We can all agree that binary search is faster than linear search – at least in general and if the searched array size is large enough. This means that everyone who learned the following equation will prefer to use binary search to linear search:

log(N) < N/2

And here is a good example when a nice education background may distort your decision: there are ample cases when in practice the above does not hold true!

In theory

To compare linear search to binary search, it makes sense to compare the sorting then searching to simply linear search. Let’s assume number of searches on an N sized array is K. In this case the following equations should be compared:

To get K results from an array:
  With sort and binary search time: N * log(N) + K * log(N)
  With linear search time: K * (N/2)

Looking at the above the sort/binary search is definitely not always smaller than linear search. Generally speaking, if your number of searches (K) is small enough, it does not make sense to sort and binary search: just do brute force linear searches on the array.

Do a little math on paper and calculate the inequality of the above equations (on a fixed N what is the minimum number of K searches to make the binary search faster than linear).

In practice

The problem with any kind of searches and sorts is that they are not optimal and require external function call whereas linear search is almost always done in place (or the compiler compiles our 3 lines of code into an inline function).

So, in practice that minimum K searches can be even further away from each other than what a pure mathematical approach would suggest. In practice, there are cases when binary search never catches up with linear search! Before reading the measurement results, please have a guess: at what array size does it makes absolutely no sense to sort and binary search instead of doing linear search? Well, for an array size of 1 it is true. How about bigger arrays? 10 maybe 100? Guess then read on!

Setting up measurements

To measure the performance of both approaches I created a routine that probes the times of searches: if linear is faster, increase the number of searches on the same array, giving a chance for the binary search to catch up (and eliminate the handicap of sorting).

The first probe was a single search (K=1) then increasing it by 5% all the time (1.05^X). On small numbers this gives a very precise guess while on larger numbers it’s increasing aggressively to finally reach a limit (a slight ‘bug’ is that on the first run it will re-try with the very small previous values a few times: it will try 1 for 9 times, 2 for 10 times, 3 for 5 times… It’s small performance drawback which did not really needed to be fixed as all further probes would be retried as: 1.05^(X*0.8))

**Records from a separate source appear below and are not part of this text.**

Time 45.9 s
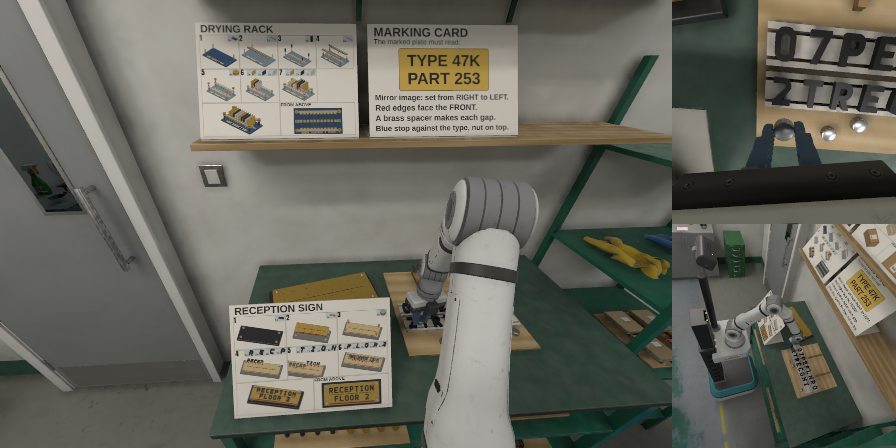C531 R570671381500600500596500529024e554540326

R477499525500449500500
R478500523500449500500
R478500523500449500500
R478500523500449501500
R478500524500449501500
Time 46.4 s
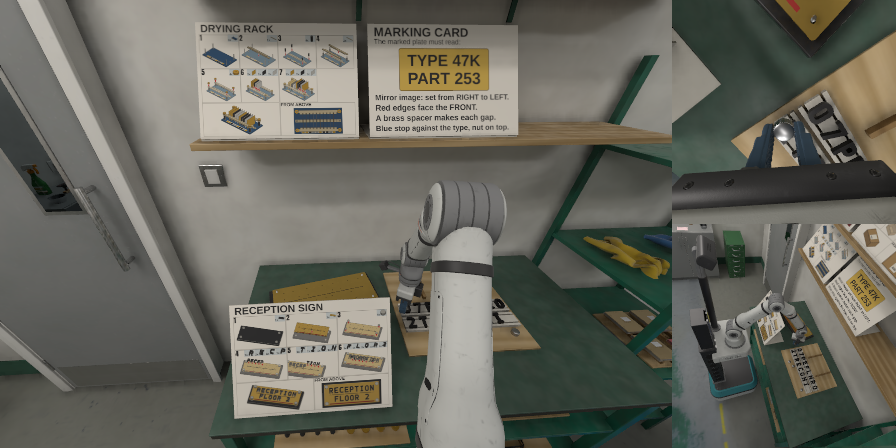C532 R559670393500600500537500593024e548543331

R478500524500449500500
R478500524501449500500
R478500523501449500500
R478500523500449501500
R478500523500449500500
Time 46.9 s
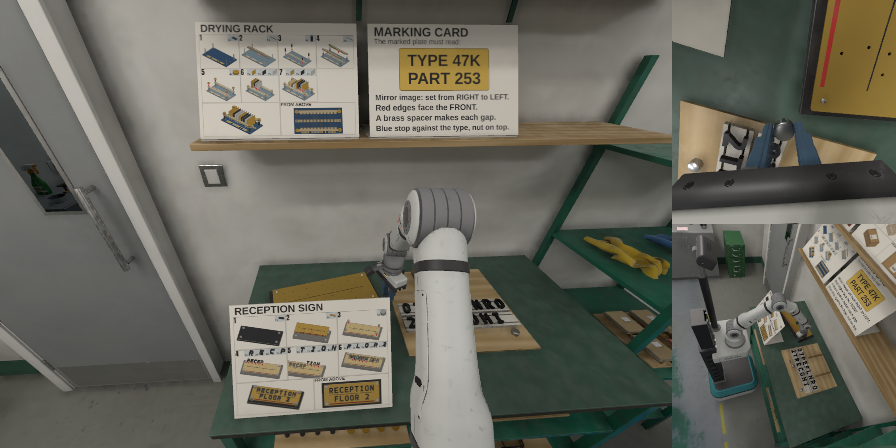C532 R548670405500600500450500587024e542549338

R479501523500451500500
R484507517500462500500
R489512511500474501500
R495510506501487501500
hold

If the TimeOf(Sort +KTimes(BinarySearch)) / TimeOf(KTimes(LinearSearch)) reached 1.00 the probes stopped and the test displayed the ArraySize and KTimes values indicating how many times a search need to be run on the array so the sort + binary search is faster than repeated linear searches.

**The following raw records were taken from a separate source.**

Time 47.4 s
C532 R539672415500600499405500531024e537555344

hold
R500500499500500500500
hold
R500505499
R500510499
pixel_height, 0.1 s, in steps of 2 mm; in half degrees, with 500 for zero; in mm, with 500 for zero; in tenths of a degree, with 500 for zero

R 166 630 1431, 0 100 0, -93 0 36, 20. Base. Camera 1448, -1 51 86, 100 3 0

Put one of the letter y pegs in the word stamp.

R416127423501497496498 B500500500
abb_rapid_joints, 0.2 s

The input arrays were randomized by a custom function. This is a very important aspect as a random, unsorted array takes more time to be sorted than just checking for a sorted order (in real life, a semi sorted array is more likely than a completely random so a smart sort routine can lower the minimal K value).


For the measurement platforms I used Windows/.NET 4 and MacOSX/MONO 2.10.8 and the built-in Array.Sort method to sort the integer arrays. The linear search was a simple FOR cycle checking systematically every array value in the array and if a match was found it stopped.

Source code

The linear search code where ‘count’ represents the number of searches that should be repeated on the array:

public static int LinearSeek(int[] arr, int count)
 Random rnd = new Random();

 Stopwatch sw = Stopwatch.StartNew();

 for(int i = 0; i < count; i++)
  int toSeek = rnd.Next(0, arr.Length);

  for(int j = 0; j < arr.Length; j++)
   if(arr[j] == toSeek)

 return (int)sw.ElapsedMilliseconds;

The sort and binary search code:

public static int SortAndSeek(int[] arr, int count) 
 Random rnd = new Random();

 Stopwatch sw = Stopwatch.StartNew();


 for(int i = 0; i < count; i++)
  int toSeek = rnd.Next(0, arr.Length);
  Array.BinarySearch(arr, toSeek);

 return (int)sw.ElapsedMilliseconds;

The randomization code used the traditional shuffle method to make a perfectly random array:

public static void Randomize(int[] arr)
 Random rnd = new Random();

 for(int i = 0; i < arr.Length - 1; i++)
  int place = rnd.Next(i+1, arr.Length);
  int tmp = arr[i];
  arr[i] = arr[place];
  arr[place] = tmp;

To get the average time for linear search and binary search, both functions were called 100 times at every N/K probe.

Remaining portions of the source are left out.